I wish so hard that I had gotten up and walked out of the room at this point. Instead, I just laid there while she frowned at the screen I couldn't even see and treated me as a specimen instead of a person. I choked back tears when she asked me if this was my first pregnancy and told her it was, in fact, my 4th and we'd lost the first two. She ignored my comments and chipper-ly asked if I had a boy or a girl. "Boy, but we don't want to know the gender for this one," I choked, even though she hadn't asked.

After 30 minutes of this, she asked me to go to the bathroom to empty my bladder and finally said she would get Mr. Rhody. I asked if she could also get the Office Manager, which took her aback. Apparently she never noticed that I was silently crying on the table while she pretended I was not a human. She came back with Mr. Rhody, asking me what was wrong, offering that she was going to show us pictures now, when I asked again to see the Office Manager. By this point, the tears were streaming down my face. I'm sure she thought I was crazycakes.

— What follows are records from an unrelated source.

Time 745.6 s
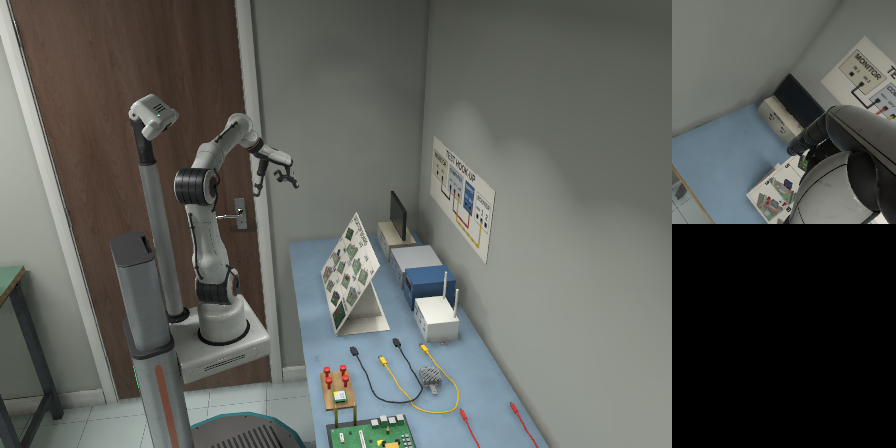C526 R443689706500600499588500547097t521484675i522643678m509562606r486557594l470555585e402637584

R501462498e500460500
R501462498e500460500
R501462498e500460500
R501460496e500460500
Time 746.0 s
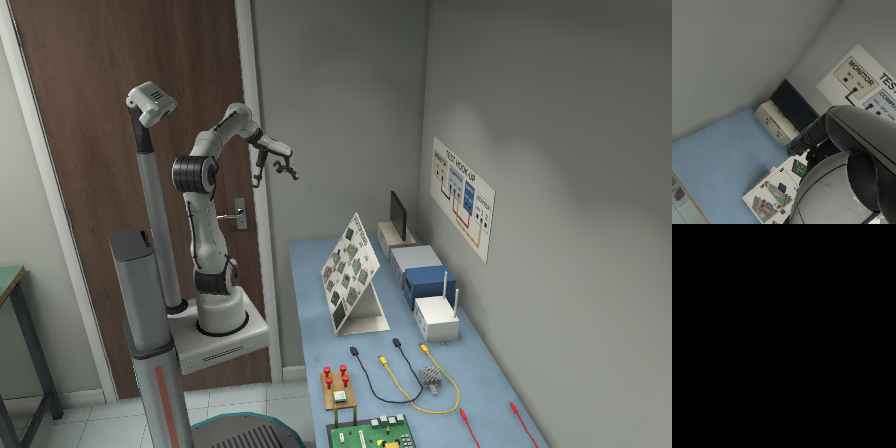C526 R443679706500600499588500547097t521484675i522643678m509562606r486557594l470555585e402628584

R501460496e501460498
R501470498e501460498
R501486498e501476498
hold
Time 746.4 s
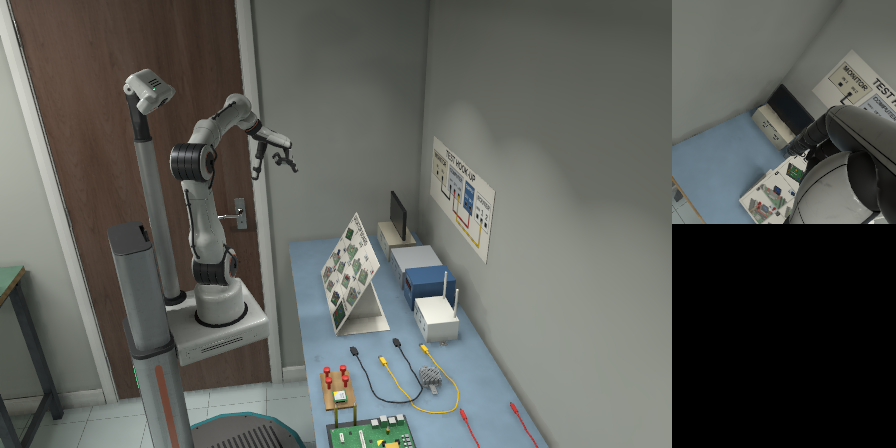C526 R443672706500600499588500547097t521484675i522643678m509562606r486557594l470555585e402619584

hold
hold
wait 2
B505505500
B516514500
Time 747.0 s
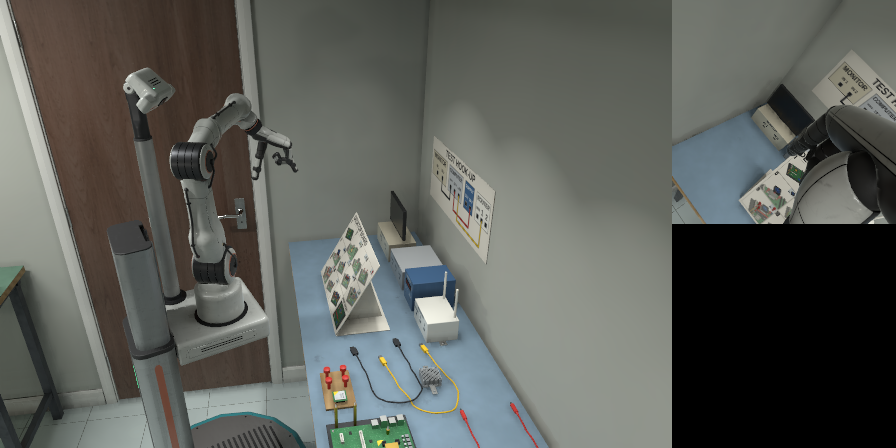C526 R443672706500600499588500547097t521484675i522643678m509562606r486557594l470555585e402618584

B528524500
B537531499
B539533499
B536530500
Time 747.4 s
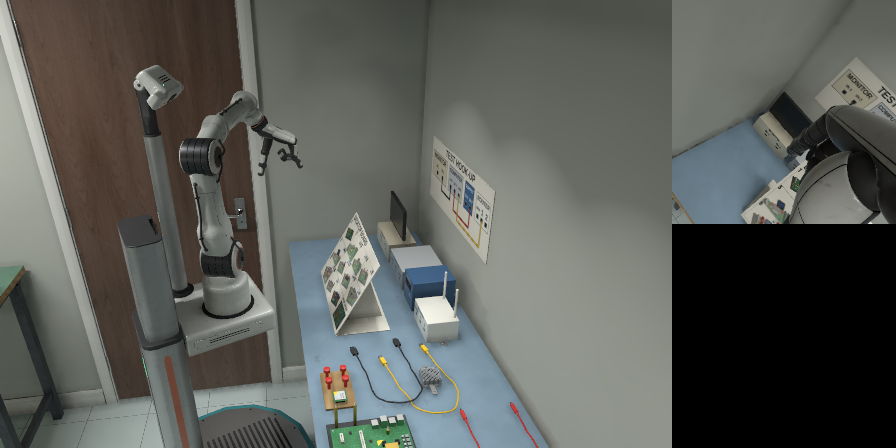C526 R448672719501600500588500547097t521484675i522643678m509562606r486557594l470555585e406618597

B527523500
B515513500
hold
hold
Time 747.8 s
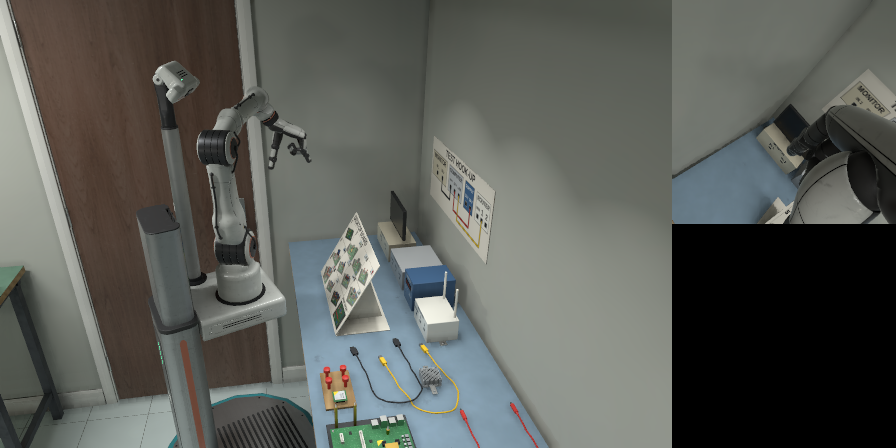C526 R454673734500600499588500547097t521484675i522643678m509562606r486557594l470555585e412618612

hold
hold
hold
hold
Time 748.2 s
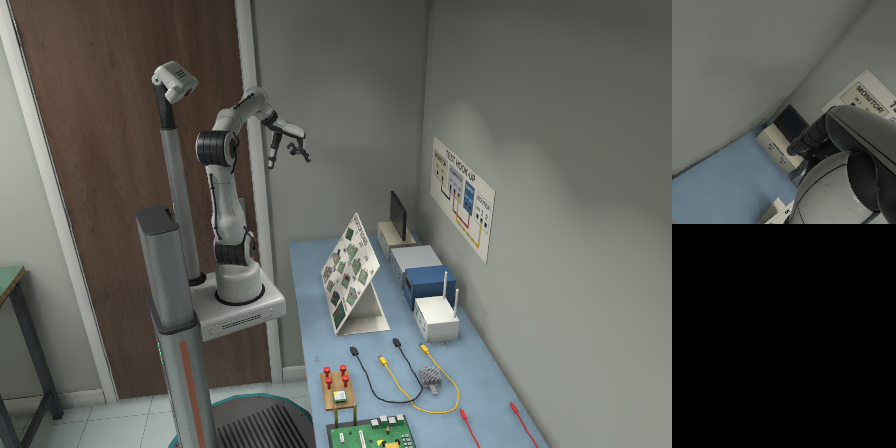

Mr. Rhody came in, saw me crying, and had no idea what was going on, followed soon after by the Office Manager. I started by telling her that an u/s should be a diagnostic tool: I wasn't here to just see the baby; all I wanted to know was if the baby was ok. I told her that it wasn't right that I'd asked 3 times to have my husband in the room but was denied. She told me that the technicians preferred to do the scans without talking, so they could get all of the pictures they needed. I told he it wasn't right that I laid there silently for 30 minutes, didn't even get to see my baby yet, had no idea if everything was ok, and did not have the opportunity to even ask questions about my own child. She promised that the technician would walk me through the pictures *now* and I would get extra-special treatment of having the radiologist come in and read the scans then, instead of waiting for a report to be read and mailed to me.

The radiologist really wasn't much better. At first, he asked me about my losses, and I said I'd had 2 missed miscarriages, where I'd gotten bad news at ultrasounds, and he responded, "Well, you know, it's not that uncommon. They say that most women wouldn't even know they were pregnant." Seriously, at 9 and 13 weeks, I would have had a clue that I was pregnant. Thanks, doc. And then he faux-apologized later while looking at the scans with the technician for using "complicated medical terms". I wanted to snottily respond, "Yeah, it's ok. I went to college too."

So the baby looked ok, but I feel terrible that I could not enjoy the scan at all. And I found out they weren't able to get great pictures of the heart, so they want me to come back in 2 weeks (which is something I appreciate finding out now, in person, rather than in a letter a week or so from now). But I don't want to go back. I really don't want to go back. I don't know how this will work with insurance, if I can even go some other place now.

I keep wondering if I've overreacted, but Mr. Rhody assures me that I am not, at the least because 3 requests to have him in the room, even if we had to sit there silently, should not have been ignored.

1 comment:

  1. That's awful, I'd write this up along with everything they said and how it made you feel to the office manager, the doctors, anyone higher up you can find. That is completely unacceptable! I'm sorry that was your experience.